As some men were treated with TRT, their CRP and liver enzymes declined.

There are a number of such studies if you really look. Men who have low T should consider TRT that uses responsible reasonable levels of testosterone, not super high levels of esterified testosterone.

It definitely pays to experiment with testosterone replacement therapy done right.

This may involve testosterone and vitamin E co-administered topically. In one rodent study, there was an incredibly protective effect when both T and E were administered together.⁴

The belly button is an excellent site for this co-administration due to high absorption.

I’ve had very good success personally. I use just a few milligrams mixed with vitamin E liquid and put into my belly button in the morning.

I have found that T levels can remain in the body for the entire day — and this is a physiological dose rather than a huge dose of a esterified testosterone. As a result, it is less likely to down-regulate my natural T production.

1

https://academic.oup.com/jcem/article-abstract/82/5/1492/2823365

2

https://www.drugs.com/dosage/testosterone.html

3

https://journals.sagepub.com/doi/full/10.1177/10742484211032402

4

https://www.researchgate.net/profile/Adebayo-Opabunmi-2/publication/301645292_Exogenous_Testosterone_and_Vitamin_E_Ameliorates_Diabetes-induced_Necrosis_of_the_Pancreas_Lipid_and_Testicular_Disorders_in_Male_Wistar_Rats/links/652044803ab6cb4ec6c0a8f9/Exogenous-Testosterone-and-Vitamin-E-Ameliorates-Diabetes-induced-Necrosis-of-the-Pancreas-Lipid-and-Testicular-Disorders-in-Male-Wistar-Rats.pdf

Comments

[Tom Lancaster]

The loading dose for testosterone undecanoate is used to shorten the time required to reach steady-state levels due to its extremely long half-life.

You can plot the pharmacokinetics via the various steroidcalc apps available and see that the loading dose never produces a mg released p/d of testosterone above that seen at steady state — it only serves to reduce the time taken to reach steady state.

Accordingly, it's inappropriate to factor the loading dose(s) into your calculation of the average testosterone dose per day.

750mg testosterone undecanoate IM every ten weeks = ~ 10 mg testosterone undecanoate per day.

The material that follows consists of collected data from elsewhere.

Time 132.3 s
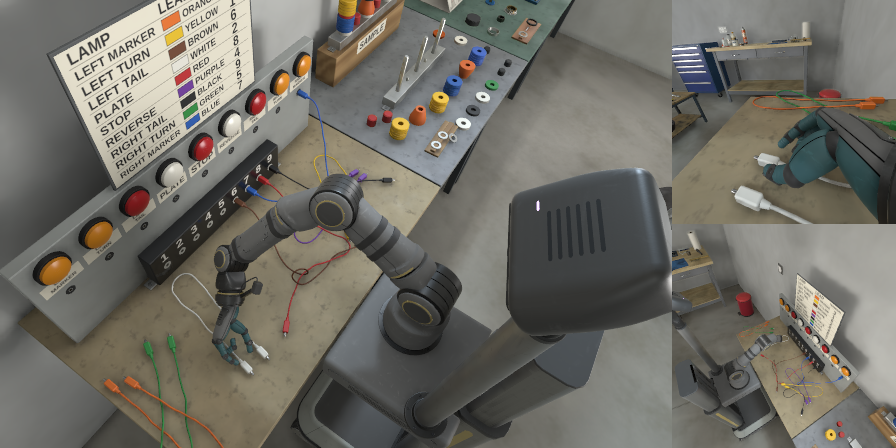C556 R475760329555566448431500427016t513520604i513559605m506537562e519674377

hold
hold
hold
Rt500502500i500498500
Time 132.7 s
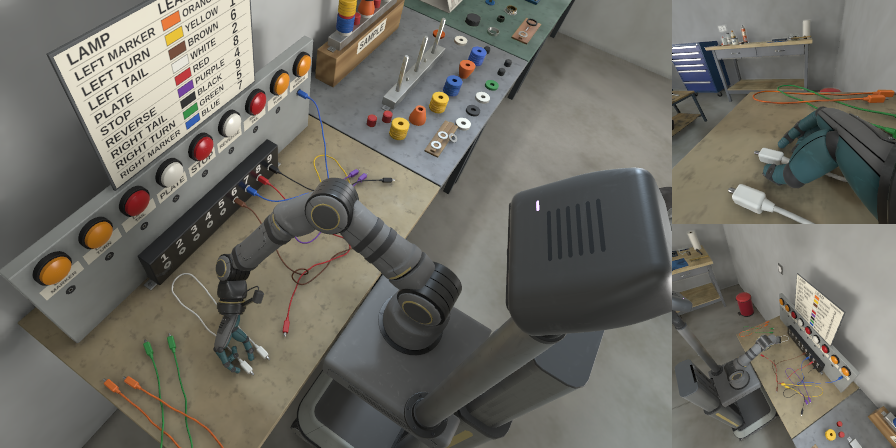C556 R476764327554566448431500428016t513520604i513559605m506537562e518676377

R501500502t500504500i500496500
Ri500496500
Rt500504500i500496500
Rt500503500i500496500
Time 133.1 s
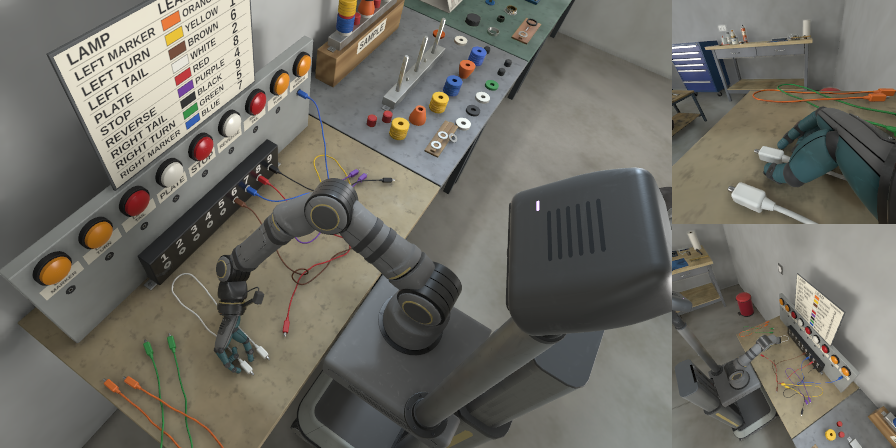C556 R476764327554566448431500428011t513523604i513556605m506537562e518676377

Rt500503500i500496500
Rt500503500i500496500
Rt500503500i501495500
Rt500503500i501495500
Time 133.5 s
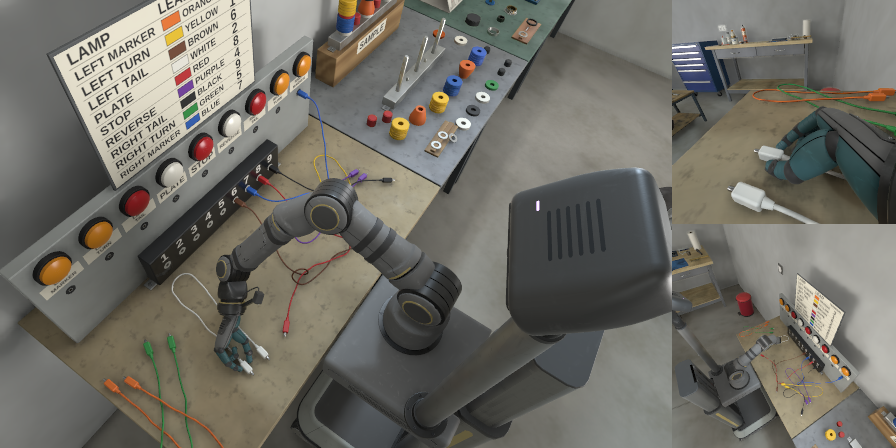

10mg testosterone undecanoate provides ~ 6mg of actual testosterone after the weight of the ester has been accounted for (your calculations did not factor in ester weight and assumed that 1mg testosterone undecanoate = 1 mg testosterone, which it does not; testosterone undecanoate is approximately 63.15% testosterone by weight).

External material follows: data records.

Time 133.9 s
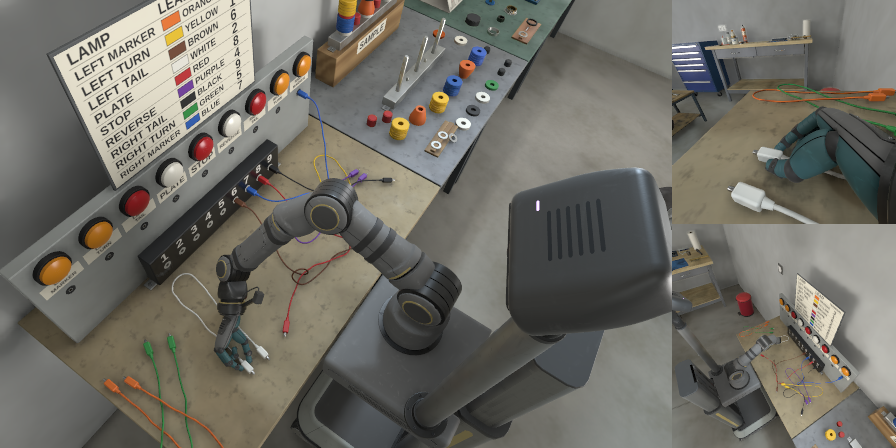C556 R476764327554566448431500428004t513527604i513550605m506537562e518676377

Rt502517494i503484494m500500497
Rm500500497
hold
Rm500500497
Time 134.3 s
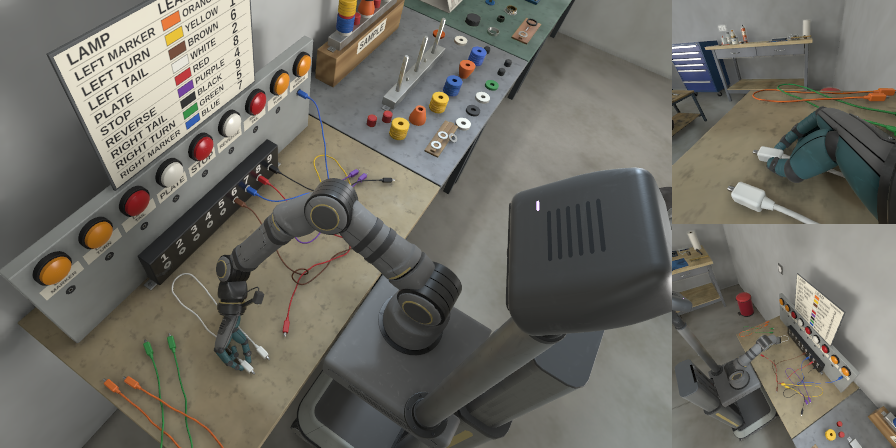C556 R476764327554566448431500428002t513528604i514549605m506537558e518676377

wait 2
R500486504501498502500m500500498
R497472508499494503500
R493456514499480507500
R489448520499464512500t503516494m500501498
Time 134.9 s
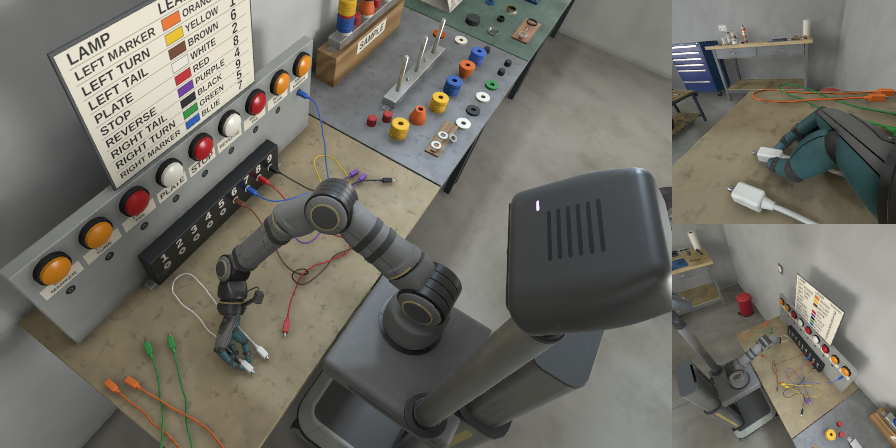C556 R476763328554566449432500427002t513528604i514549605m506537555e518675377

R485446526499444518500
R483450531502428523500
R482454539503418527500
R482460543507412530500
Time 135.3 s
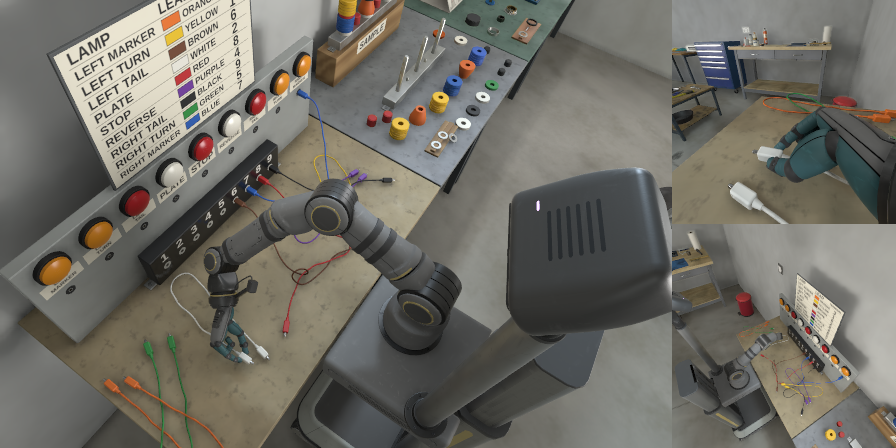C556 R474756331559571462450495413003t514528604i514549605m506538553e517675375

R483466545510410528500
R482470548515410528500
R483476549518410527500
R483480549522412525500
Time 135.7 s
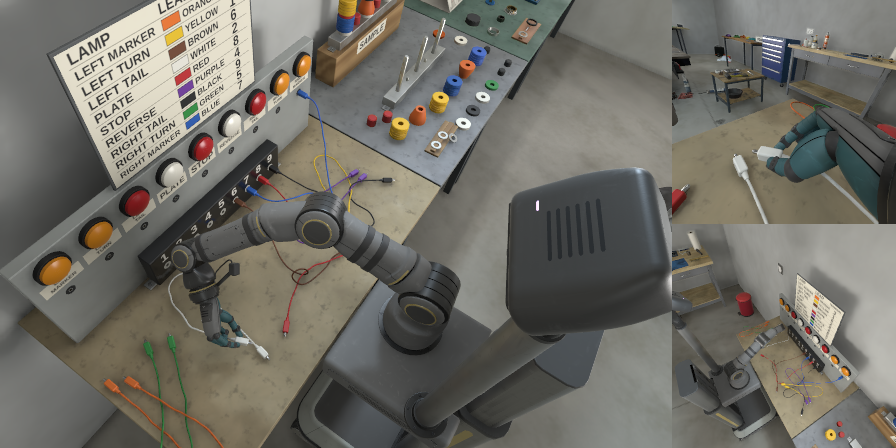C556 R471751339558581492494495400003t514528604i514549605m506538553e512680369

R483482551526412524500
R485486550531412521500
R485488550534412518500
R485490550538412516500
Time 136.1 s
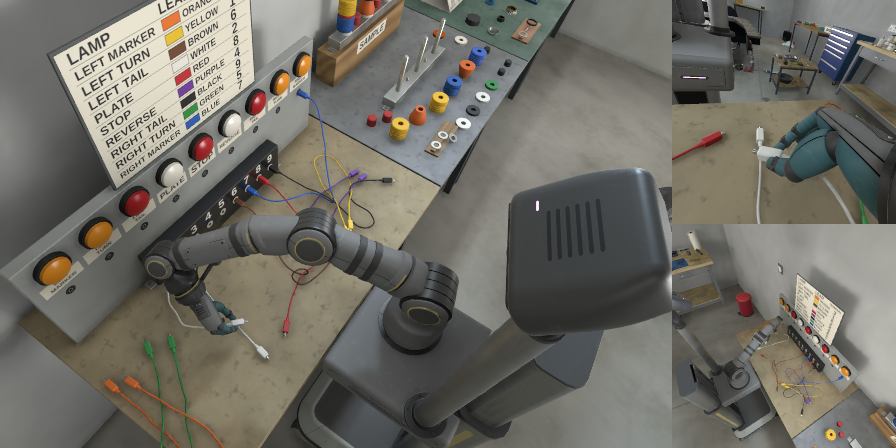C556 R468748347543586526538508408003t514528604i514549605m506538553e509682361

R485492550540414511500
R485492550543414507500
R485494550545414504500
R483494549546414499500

There is ample data suggesting that young, healthy males can produce up to 8 - 10mg of testosterone daily.

The only study to ever show an increased risk of ASCVD from testosterone replacement was a retrospective analysis of an insurance database that did not even verify whether or not the testosterone was taken, only that it had been, at some point, prescribed at least once. Further, it also compared rates against the general population, not men with low testosterone who went untreated.

Accordingly, if a significant proportion of those men did not start or continue treatment after the first prescription (which is very common when you look at the data on long-term adherence to TRT), all that data shows is that men with low testosterone experience ASCVD at a greater rate than men with normal serum levels, something we already know.

The rest of the data on the topic all show an improvement in cardiovascular health when compared to men with untreated hypogonadism.

With all of the above considered, I'm not sure how one can argue that the way in which testosterone is currently being administered is 'incorrect' or 'unphysiological' given it largely matches endogenous production and the interventional data in humans shows universal benefit.

These are all the same critiques of TRT presented within the Ray Peat community: critiques that don't hold up to scrutiny nor reflect the real-world clinical outcomes seen in actual men on TRT.